Data Availability: The FutureMS project agreement, under reference LG/CPH/UOF001.2011, between The University Courts of the University of Glasgow, Edinburgh and Aberdeen, as well as the Grampian, Tayside, Lothian and Greater Glasgow Health boards, states that personal data cannot be released or made available to any third party unless the FutureMS steering committee have expressly permitted the data sharing, or personal data has been anonymized sufficiently. The magnetic resonance imaging data used in the current paper are not defaced and hence not sufficiently anonymized for open data sharing. Unrestricted access to these images in current form would present a confidentiality/privacy risk for participants. Additionally, the informed consent, approved by the South East Scotland Research Ethics Committee 02 under reference 15/SS/0233, states that by consenting to the FutureMS study, participants agree to sharing their data with the wider study team. The authors have not obtained explicit consent for deidentified data sharing beyond the wider study team. As such, they cannot make deidentified data openly available. The authors do, however, highly encourage collaboration with other research teams, and any researchers may request access to anonymized patient data from FutureMS-1 by contacting future-ms@ed.ac.uk.
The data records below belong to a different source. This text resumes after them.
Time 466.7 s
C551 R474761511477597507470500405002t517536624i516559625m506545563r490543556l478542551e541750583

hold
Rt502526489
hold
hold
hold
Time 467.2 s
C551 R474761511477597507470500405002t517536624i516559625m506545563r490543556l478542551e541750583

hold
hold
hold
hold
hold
Proposals will be reviewed by the FutureMS steering committee and if approved, a signed data sharing agreement will be issued.
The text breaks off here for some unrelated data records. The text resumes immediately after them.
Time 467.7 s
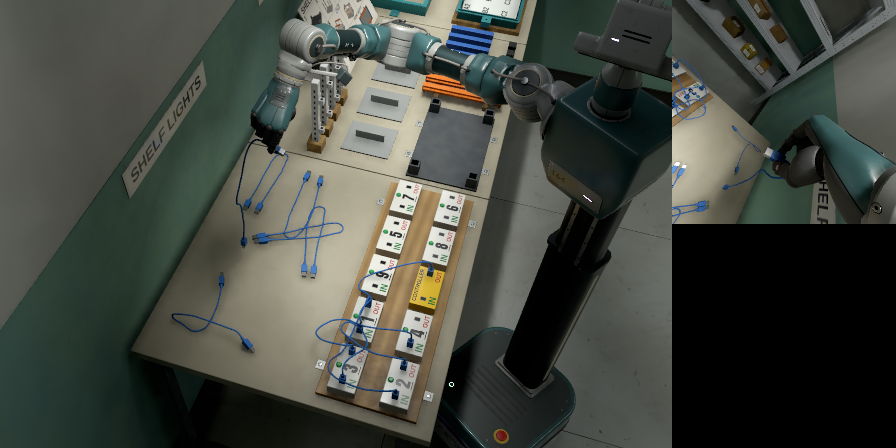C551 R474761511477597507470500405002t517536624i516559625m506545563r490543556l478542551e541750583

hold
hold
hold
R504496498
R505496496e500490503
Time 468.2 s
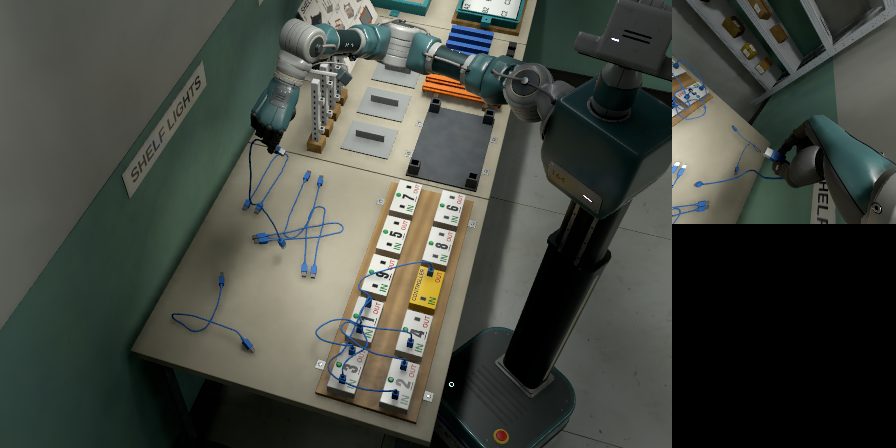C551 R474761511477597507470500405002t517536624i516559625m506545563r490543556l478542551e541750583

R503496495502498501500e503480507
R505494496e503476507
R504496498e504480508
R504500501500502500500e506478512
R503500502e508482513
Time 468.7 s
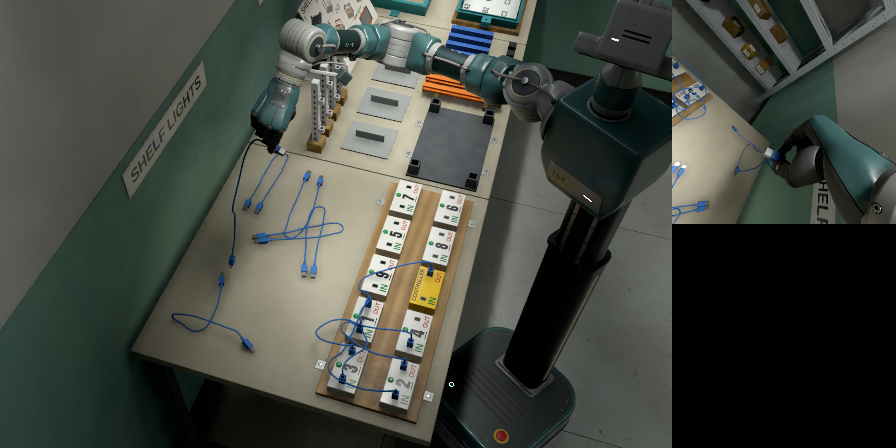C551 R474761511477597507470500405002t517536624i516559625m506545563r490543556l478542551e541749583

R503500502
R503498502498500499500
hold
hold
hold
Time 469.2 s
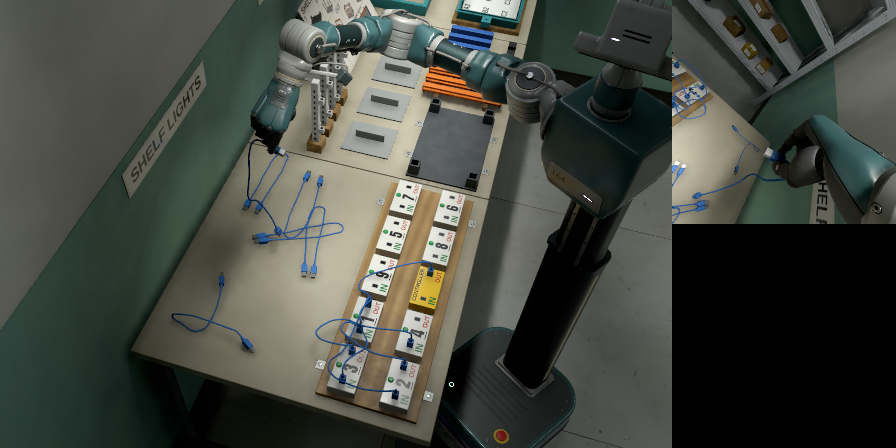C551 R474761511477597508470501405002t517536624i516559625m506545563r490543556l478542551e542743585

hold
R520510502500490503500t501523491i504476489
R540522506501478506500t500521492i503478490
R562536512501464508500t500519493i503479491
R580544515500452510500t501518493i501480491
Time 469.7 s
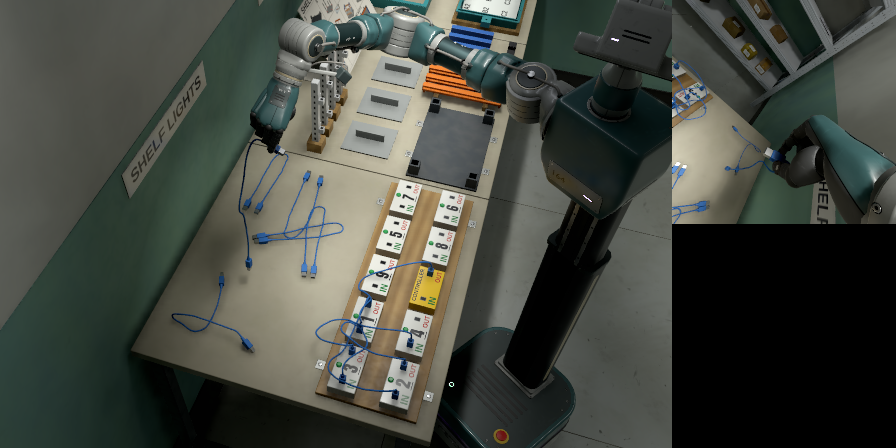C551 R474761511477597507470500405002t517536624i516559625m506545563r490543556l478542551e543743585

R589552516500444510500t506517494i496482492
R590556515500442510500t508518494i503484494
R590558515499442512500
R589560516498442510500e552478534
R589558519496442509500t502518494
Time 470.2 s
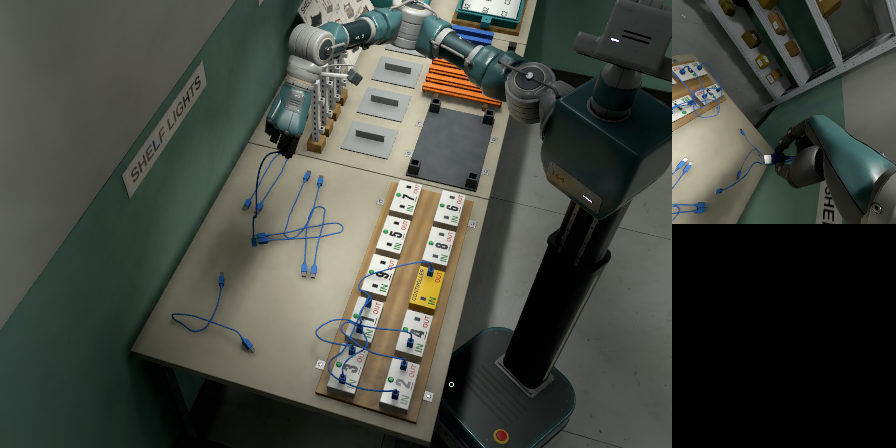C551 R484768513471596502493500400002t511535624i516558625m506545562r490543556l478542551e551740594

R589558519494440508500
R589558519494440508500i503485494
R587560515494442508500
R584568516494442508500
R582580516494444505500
Funding: With thanks to FutureMS, hosted by Precision Medicine Scotland Innovation Centre (PMS-IC) and funded by a grant from the Chief Scientist Office, Scotland, to PMS-IC and Biogen Idec Ltd Insurance (combined funding under reference Exemplar SMS_IC010). Additional funding for authors came from the MS Society Edinburgh Centre for MS Research (grant reference 133; RM, AK), Chief Scientist Office – SPRINT MND/MS program (grant reference MMPP/01; ENY), Anne Rowling Regenerative Neurology Clinic (ENY), NHS Lothian Research and Development Office (MJT), the Row Fogo Charitable Trust (grant reference BROD.FID3668413; MVH), Wellcome Trust Senior Research Fellowship (grant reference 215621/Z/19/Z; DPJH), Medical Research Foundation (DPJH), and the UK Dementia Research Institute (SC), which receives its funding from UK DRI Ltd, funded by the UK Medical Research Council, Alzheimer’s Society and Alzheimer’s Research UK. Additional funding for the Edinburgh university 3T MRI Research scanner in RIE is funded by the Wellcome Trust (104916/Z/14/Z), Dunhill Trust (R380R/1114), Edinburgh and Lothians Health Foundation (2012/17), Muir Maxwell Research Fund, Edinburgh Imaging, and University of Edinburgh. The funders had no role in study design, data collection and analysis, decision to publish, or preparation of the manuscript.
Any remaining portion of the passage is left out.